The primary goal of this tool is to take a wild-type protein structure and redesign a user-defined portion of its sequence to discover novel variants with enhanced stability ($ΔΔG$). The code is customizable to include other protein properties in the guided-generation custom-scoring function.

Folder Structure

ESM3-Guided-Generation-Based-Protein-Engineering
│
└─── data                  <- folder to keep the respective protein data bank and crystallographic information file       
│        │ 
│        └───cif           
│        └───pdb
│        
└───ESM_Cookbook           <- experimental notebooks provided by ESM for testing purposes                             
│
└───result                 <- folder to store the plots and obtained results
│
└───foldx                  <- folder to store pdb files, foldx generated repaired files, foldx binary, and rotabase.txt
│
└───logs                   <- folder to store the generated log from experiments, it includes all information and processes.                           
│
└───src                    <- main source folder
│    │ 
│    └───notebooks         <- includes file to convert cif to pdb, analyzing pdb files, and code to generate plots from log file                   
│    │      │ 
│    │      └───ciftopdb.ipynb
│    │      └───PDB_analysis.ipynb
│    │      └───plot.ipynb
│    │  
│    └───esm_foldx_guidedgeneration                  
│           │ 
│           └───guided_generation.py            <- derivative-free guided generation, parallel foldx run
│           └───main.py                         <- main python file 
│           └───scoring_utils.py                <- pdb parsing, foldx call, foldx scorer
│           └───guided_generation.sh            <- sample batch script to run on an HPC cluster using Slurm
│     
└───.gitignore
└───environment.yml
└───pyproject.toml
└───LICENSE
└───README.md
└───setup.py
    

Features

  • Guided Design: Leverages the state-of-the-art ESM3 protein language model to intelligently generate new sequence variants.
  • Stability Scoring: Uses the physically-grounded FoldX energy function to score the stability of each generated candidate.
  • Proportional Unmasking: Employs an adaptive unmasking schedule that makes large changes initially and fine-tunes the sequence in later steps.
  • Parallel Processing: Significantly accelerates the scoring of candidates by running multiple FoldX instances in parallel.
  • Automated Workflow: A single script handles PDB repair, sequence masking, iterative generation, scoring, and results visualization.

Methodology

The design process is an iterative, guided search that can be thought of as a Design-Build-Test cycle performed entirely in silico.

Installation and Setup

This framework is designed for a Linux-based environment with CPU/GPU acceleration.

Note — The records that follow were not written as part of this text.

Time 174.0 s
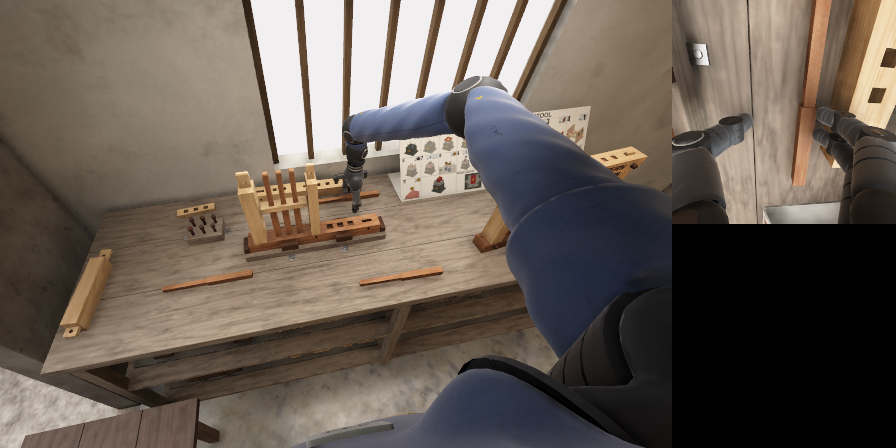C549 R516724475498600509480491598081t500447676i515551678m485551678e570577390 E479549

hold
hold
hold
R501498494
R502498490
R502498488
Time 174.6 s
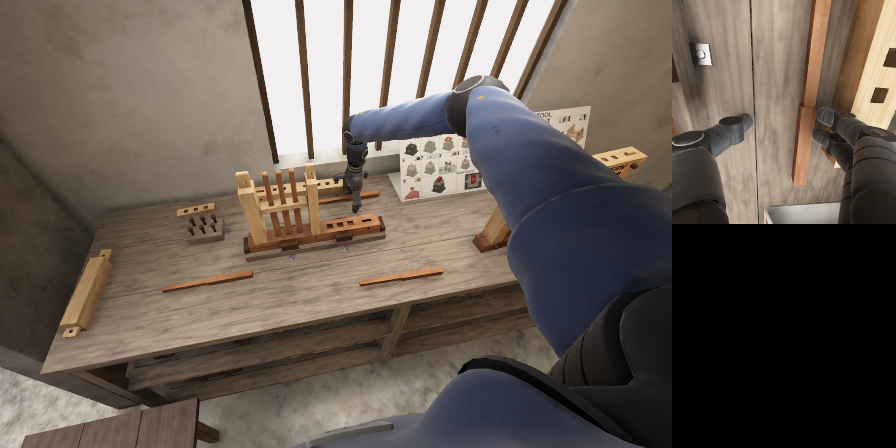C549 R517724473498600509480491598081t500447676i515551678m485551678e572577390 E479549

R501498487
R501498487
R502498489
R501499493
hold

pip install esm_foldx_guidedgeneration

System Requirements

  • Operating System: Linux (tested on NERSC Perlmutter Custom Linux-based kernel)
  • Processor: Modern multi-core CPU (8+ cores recommended for parallel scoring)
  • Memory (RAM): 64 GB or more recommended
  • GPU: NVIDIA GPU with CUDA support (16GB+ VRAM recommended for the 15B ESM3 model)

Dependencies

This project relies on several key pieces of software.

  1. Python & Conda: Python 3.8+ is required. It is highly recommended to manage the environment using Conda.

  2. FoldX Modeling Suite: This package calls the FoldX executable to perform stability calculations.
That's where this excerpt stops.